Pedro Ramos, health secretary of the local government of Madeira, said the injured included German, Hungarian and French citizens, the Portuguese news site Publico reports.
Witnesses quoted by Portuguese broadcaster RTP say the tree that fell had been shored up for at least two years because the trunk was hollow.
President de Sousa said it was not for him to give an opinion on responsibility for the disaster as that was a "matter for the regional authorities".
"The president of the republic is conveying the clear, total and unconditional solidarity of the Portuguese," he said.
This year's festival would have been all the more special because, Portuguese news site Publico notes, last year's event had to be cancelled due to forest fires.
Disaster at festival time
High above Funchal, looking out across the Atlantic, is the village of Monte. Last night, the Catholic church, which attracts thousands of tourists, stood out like a beacon above the town, floodlit for the Feast of the Assumption.

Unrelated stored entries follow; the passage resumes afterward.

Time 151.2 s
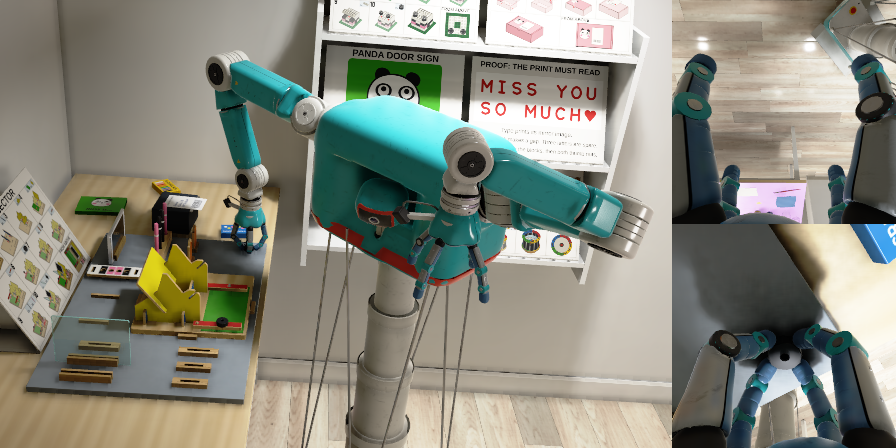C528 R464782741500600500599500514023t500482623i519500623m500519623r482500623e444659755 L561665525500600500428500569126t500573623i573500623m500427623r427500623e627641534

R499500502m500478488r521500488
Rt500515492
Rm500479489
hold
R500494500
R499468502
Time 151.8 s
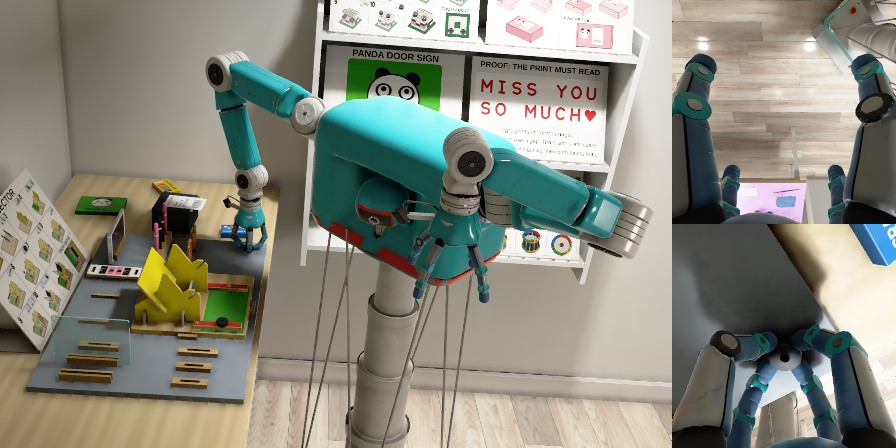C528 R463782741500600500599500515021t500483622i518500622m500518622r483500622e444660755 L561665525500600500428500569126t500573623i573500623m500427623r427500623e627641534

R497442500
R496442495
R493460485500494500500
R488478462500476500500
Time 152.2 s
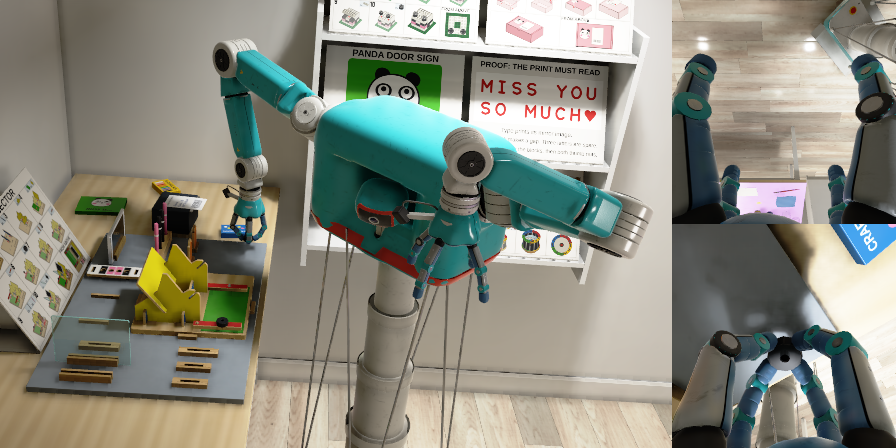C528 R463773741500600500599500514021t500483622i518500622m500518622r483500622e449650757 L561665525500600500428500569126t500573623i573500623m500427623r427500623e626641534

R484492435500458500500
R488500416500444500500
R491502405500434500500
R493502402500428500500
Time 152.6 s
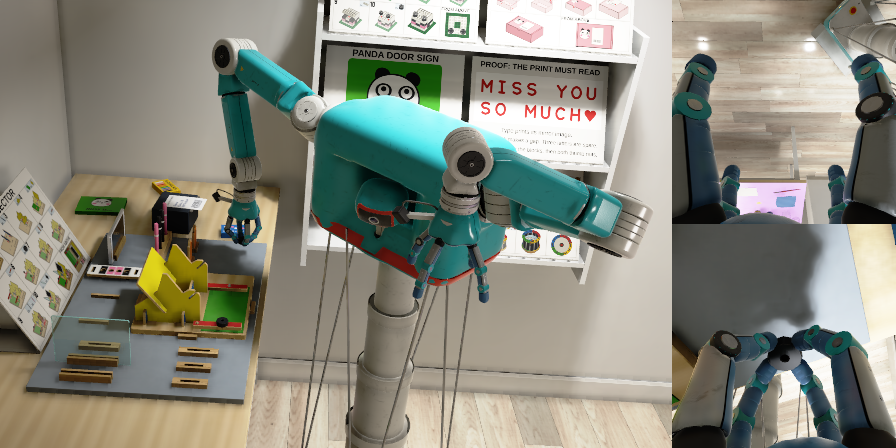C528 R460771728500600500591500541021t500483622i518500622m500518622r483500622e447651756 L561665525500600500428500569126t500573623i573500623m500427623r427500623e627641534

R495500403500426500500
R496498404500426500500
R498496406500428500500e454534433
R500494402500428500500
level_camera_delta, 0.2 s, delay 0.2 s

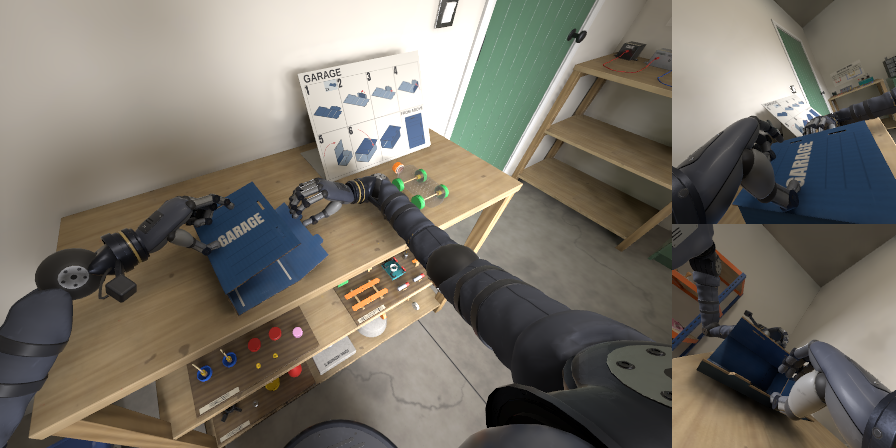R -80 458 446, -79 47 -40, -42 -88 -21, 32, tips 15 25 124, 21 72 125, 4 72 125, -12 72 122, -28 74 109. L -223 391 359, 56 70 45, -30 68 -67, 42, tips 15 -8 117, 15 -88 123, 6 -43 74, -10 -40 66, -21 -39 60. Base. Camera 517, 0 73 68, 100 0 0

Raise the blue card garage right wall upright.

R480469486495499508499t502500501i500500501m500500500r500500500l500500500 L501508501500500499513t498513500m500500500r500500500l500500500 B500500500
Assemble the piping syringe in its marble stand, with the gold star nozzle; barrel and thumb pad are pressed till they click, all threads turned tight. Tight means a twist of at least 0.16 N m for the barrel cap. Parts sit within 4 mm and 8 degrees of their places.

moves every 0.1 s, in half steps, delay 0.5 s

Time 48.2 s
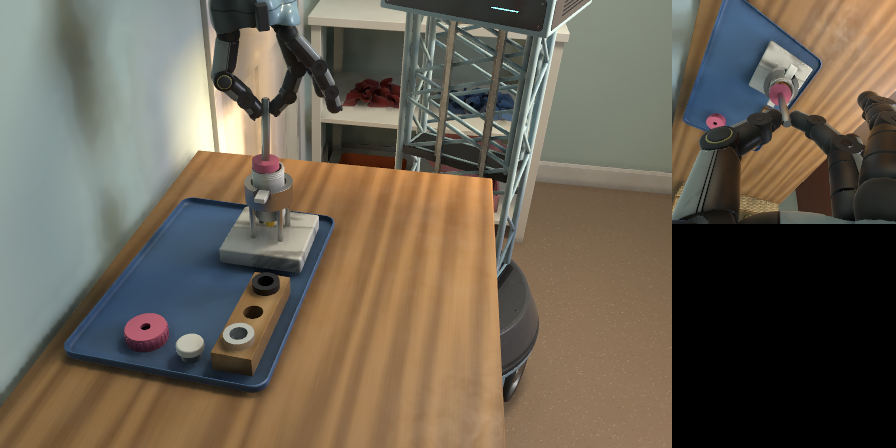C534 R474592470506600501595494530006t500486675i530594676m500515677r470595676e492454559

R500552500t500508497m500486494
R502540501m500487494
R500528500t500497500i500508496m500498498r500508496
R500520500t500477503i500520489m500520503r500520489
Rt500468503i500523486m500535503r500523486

The cable car linking the town and the church worked late into the night taking thousands of people to and from the festivities. When we visited last week, parishioners were decorating the church altar in beautiful flowers.
Friendly, cheerful, trying to make this year's festival special after wild fires destroyed the surrounding countryside last year leading the event to be cancelled.
Today, thousands of people had gathered around the church again for a procession. A small square, close to where buses drop visitors, was busy when the tree came down.
The crowd would have been mainly Portuguese but there are thousands of people from many other countries here at the moment, some of whom may have been caught up in this disaster.